Florian Riem was artistic director of the Südwestdeutsche Philharmonie from April 2008 to 2012. From October 2012 to August 2013, the position was held on an interim basis by Madeleine Häusler. Since autumn 2013 until the end of the 2017/2018 season took Beat Fehlmann as artistic director, who then went to the Staatsphilharmonie Rheinland-Pfalz. Insa Pijanka has been the orchestra's artistic director since January 2019.

== Concerts ==
The 130 concerts in the 2013/2014 season had 62,836 visitors.

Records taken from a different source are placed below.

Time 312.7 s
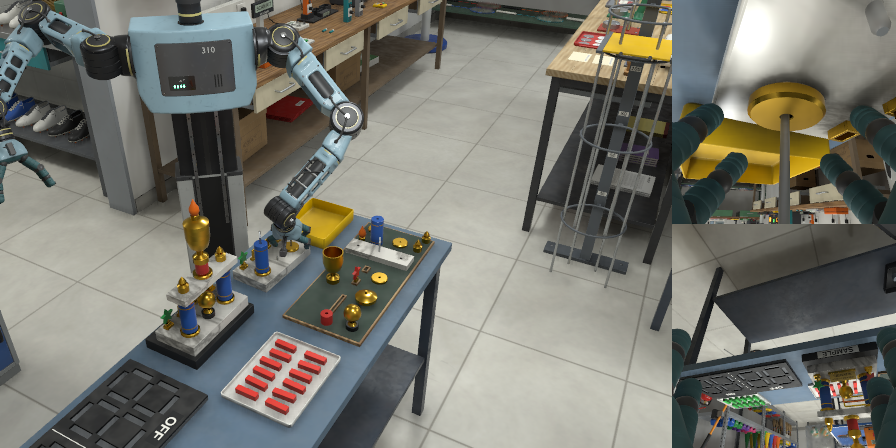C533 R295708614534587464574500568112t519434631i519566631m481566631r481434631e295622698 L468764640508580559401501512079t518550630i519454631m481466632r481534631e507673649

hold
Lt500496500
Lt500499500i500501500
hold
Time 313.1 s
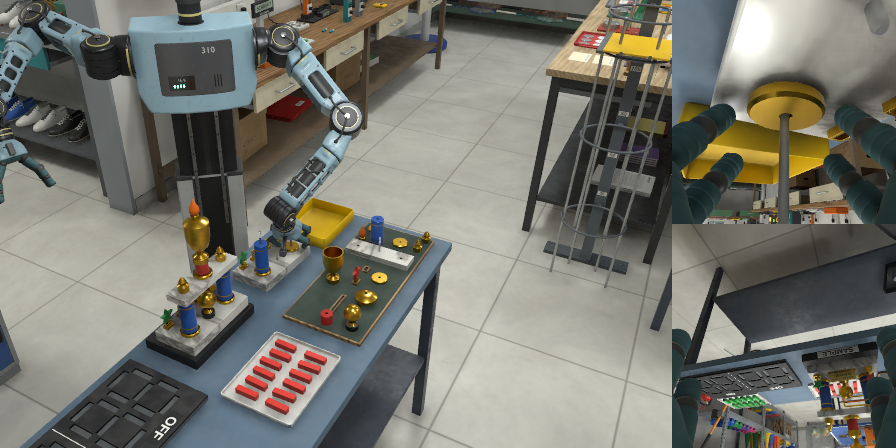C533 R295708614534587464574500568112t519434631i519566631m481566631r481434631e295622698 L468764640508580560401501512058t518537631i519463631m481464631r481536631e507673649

Concerts are held in Constance (Konzilgebäude Konstanz), Kreuzlingen (Kulturzentrum Dreispitz) and other cities, as in the Kongresshaus Zürich (since 1980) and in the Lucerne Culture and Congress Centre (since 2000). Every year the orchestra plays at the Conservatorio Giuseppe Verdi in Milan and at the Bodenseefestival. On concert tours, the orchestra has played at the Schleswig-Holstein Music Festival and the MITO SettembreMusica in Milan/Turin as well as at the Carinthischer Sommer, the Athens Festival and the Festival Internacional de Música de Toledo.

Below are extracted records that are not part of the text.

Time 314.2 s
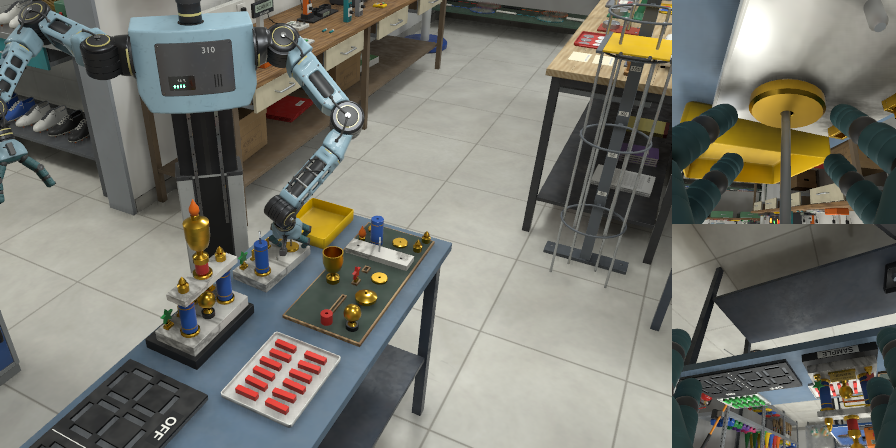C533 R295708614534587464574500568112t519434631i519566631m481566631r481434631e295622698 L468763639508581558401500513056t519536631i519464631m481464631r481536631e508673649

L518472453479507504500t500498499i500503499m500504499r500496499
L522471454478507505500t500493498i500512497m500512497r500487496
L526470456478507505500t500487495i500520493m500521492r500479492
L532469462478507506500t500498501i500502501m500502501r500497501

The orchestra performs philharmonic concerts, chamber concerts and various programmes for children and young people, as well as accompanying choral concerts. It has worked with singers such as Anna Netrebko, Montserrat Caballé, Lucia Aliberti, Plácido Domingo, Rolando Villazón and Marcelo Álvarez as well as instrumentalists such as Tabea Zimmermann, Isabelle van Keulen, Sabine Meyer, Rudolf Buchbinder, Boris Pergamenschikow, Christian Tetzlaff, Heinrich Schiff, Bruno Leonardo Gelber, Lars Vogt, Nikolai Lugansky, Tzimon Barto, Christian Lindberg, Vadim Repin, Julian Rachlin, Mischa Maisky and Gidon Kremer.